S.G. Engle, E.F. Guinan (Villanova University), R.H. Koch (Univ. of Pennsylvania)

Polaris (alpha UMi A; ~+2.0 mag; F7Ib; P = 3.97d) has received special attention since precessing close to the North Celestial Pole. Polaris is a 2nd mag luminous member of a multiple star system (ADS 1477) and is a low-amplitude classical Cepheid with a pulsation period of P = 3.97d. Polaris is noteworthy among cepheids because its pulsation period and light amplitude are rapidly changing with time (Evans et al. 2002). From over 100 yrs. of observations, an increase in its apparent period of dP/dt = +3.51 sec/yr and a decrease in light amplitide have been found. Its light variation has decreased from ~0.15 mag (visual) in the 1900s to a minimum value of 0.020 mag during the mid-1990s. However, our recent photometry, from 2001-2004, indicates its light(V) amplitude is again increasing and is 0.038 mag during 2004.

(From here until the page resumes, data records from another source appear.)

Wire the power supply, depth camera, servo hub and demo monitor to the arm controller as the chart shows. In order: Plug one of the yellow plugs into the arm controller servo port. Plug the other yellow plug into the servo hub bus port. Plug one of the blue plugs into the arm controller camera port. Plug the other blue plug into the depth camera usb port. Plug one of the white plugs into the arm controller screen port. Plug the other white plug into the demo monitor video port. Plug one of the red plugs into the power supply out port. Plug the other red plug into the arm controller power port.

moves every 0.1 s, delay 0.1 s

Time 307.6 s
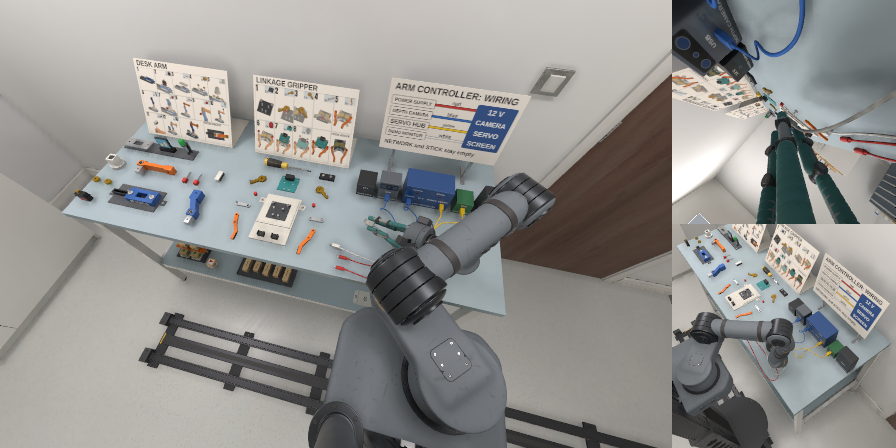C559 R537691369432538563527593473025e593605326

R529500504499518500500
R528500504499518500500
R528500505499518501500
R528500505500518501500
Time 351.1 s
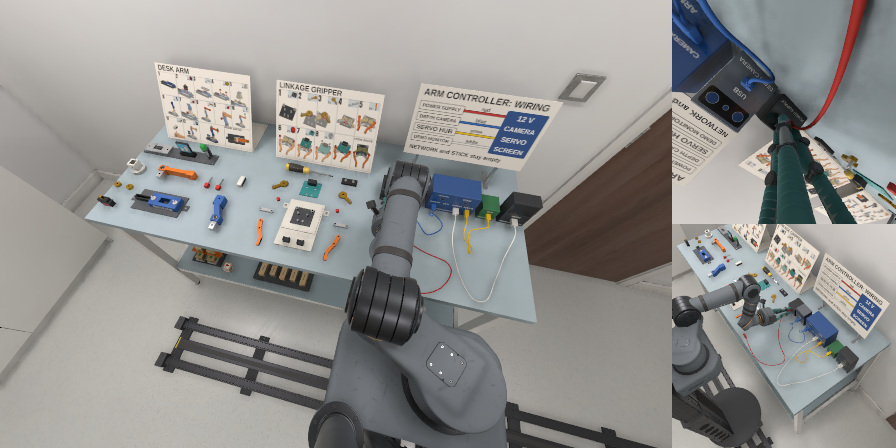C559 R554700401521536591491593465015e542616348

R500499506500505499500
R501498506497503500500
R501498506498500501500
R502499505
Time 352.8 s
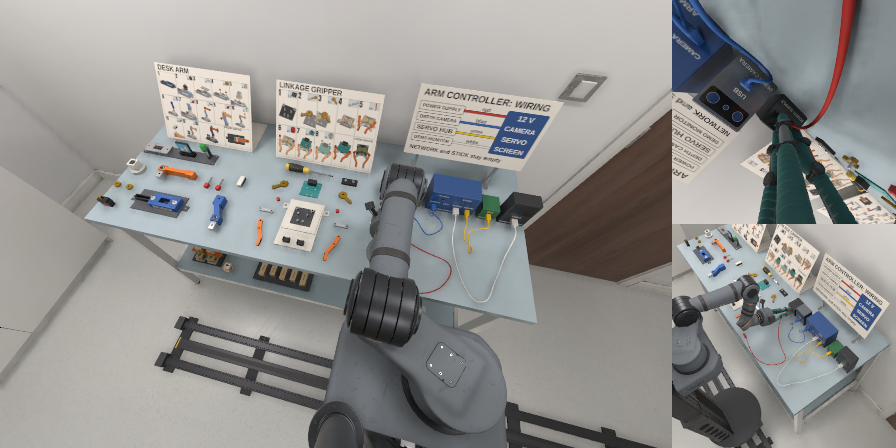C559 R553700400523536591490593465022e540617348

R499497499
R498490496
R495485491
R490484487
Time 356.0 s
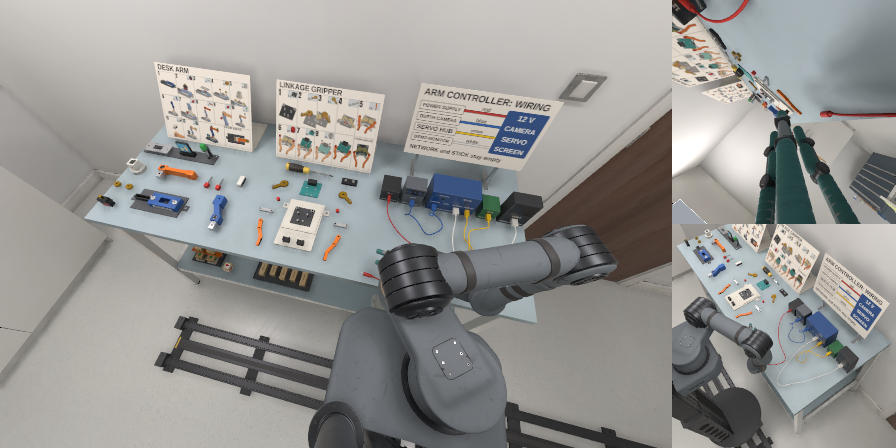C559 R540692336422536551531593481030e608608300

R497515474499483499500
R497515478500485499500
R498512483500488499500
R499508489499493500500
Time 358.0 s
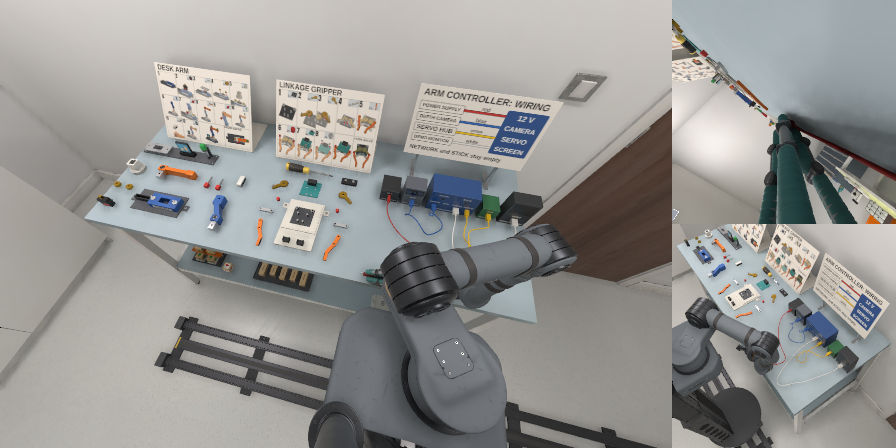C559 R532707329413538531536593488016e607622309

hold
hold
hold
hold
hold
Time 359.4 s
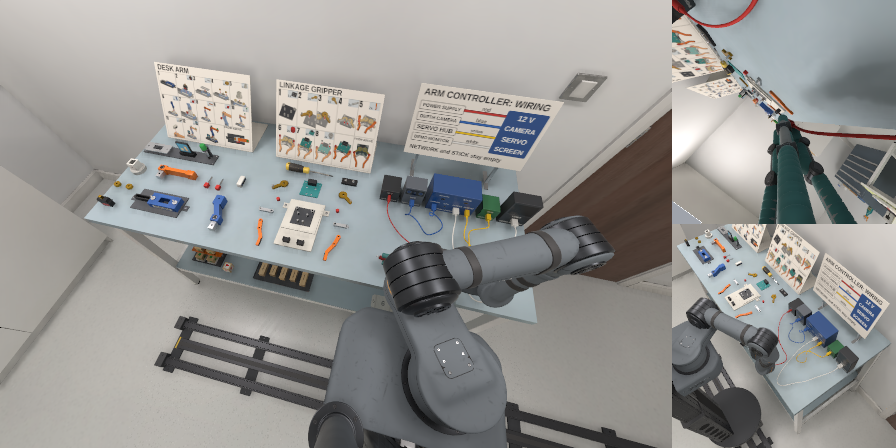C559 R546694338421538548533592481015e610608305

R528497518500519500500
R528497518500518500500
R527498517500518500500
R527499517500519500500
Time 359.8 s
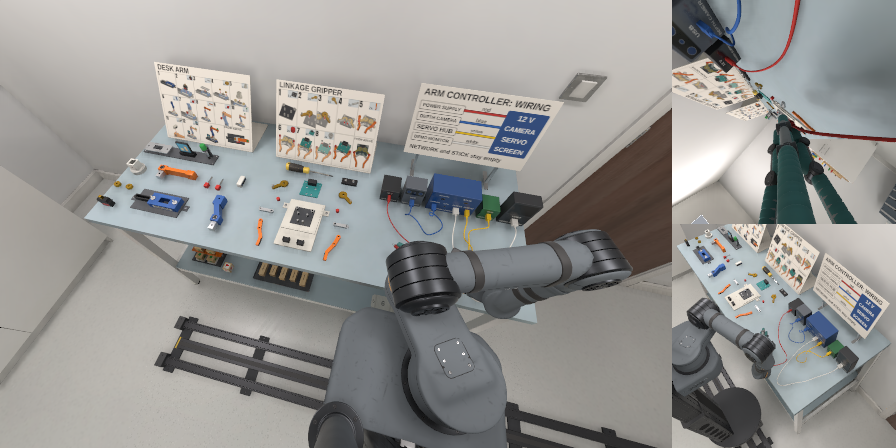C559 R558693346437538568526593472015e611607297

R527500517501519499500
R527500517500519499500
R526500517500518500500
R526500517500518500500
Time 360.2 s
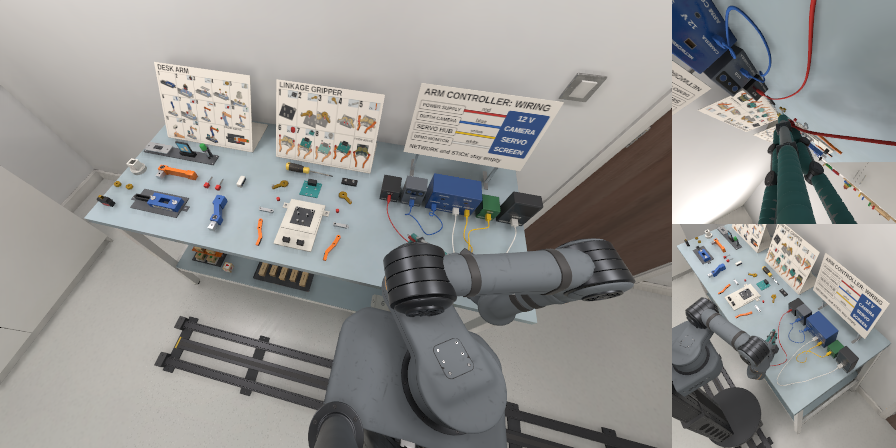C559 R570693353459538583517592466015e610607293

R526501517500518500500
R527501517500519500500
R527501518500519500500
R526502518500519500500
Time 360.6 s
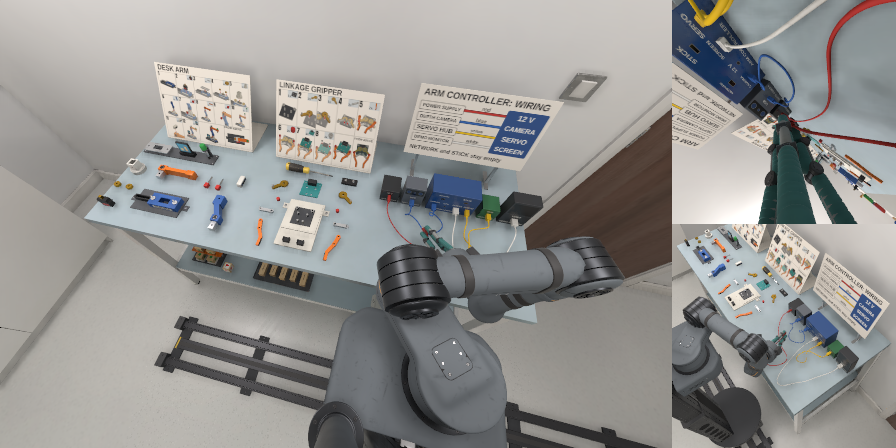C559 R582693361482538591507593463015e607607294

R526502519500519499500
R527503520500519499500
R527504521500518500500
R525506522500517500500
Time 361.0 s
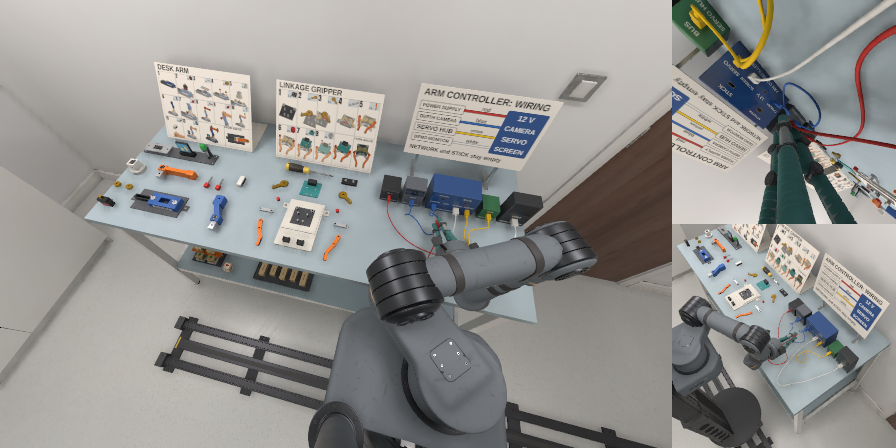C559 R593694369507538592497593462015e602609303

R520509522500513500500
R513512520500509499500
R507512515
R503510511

In this paper we report on yet another remarkable characteristic of Polaris. Our analysis of all available 20th century photometry indicates that the mean brightness of Polaris has increased from about V ~ +2.12 mag, in the 1900s, to the current high value of = +1.95 mag. Motivated by this apparent luminosity increase, we have carefully investigated its brightness, starting with Ptolemy (Almagest 160 AD; m = +3 mag), and have examined all available historical sources. We have reconstructed its apparent visual magnitude by comparing its given magnitude at each epoch with a grid of nearby bright stars. The sources of historical data include Ptolemy, Al Sufi , Tycho, Uleg Beg, Tycho Brahe, Herschel, and many 19th century measures. Overall, when all of the data are combined and weighted, there is strong evidence that Polaris has increased in brightness by more, than 1 mag over the last two millennia. We discuss the results, as well ,as some possible scenarios to explain its luminosity changes along with changes in its pulsation properties over time. This research is supported by NSF/RUI grants to Villanova University that we gratefully acknowledge.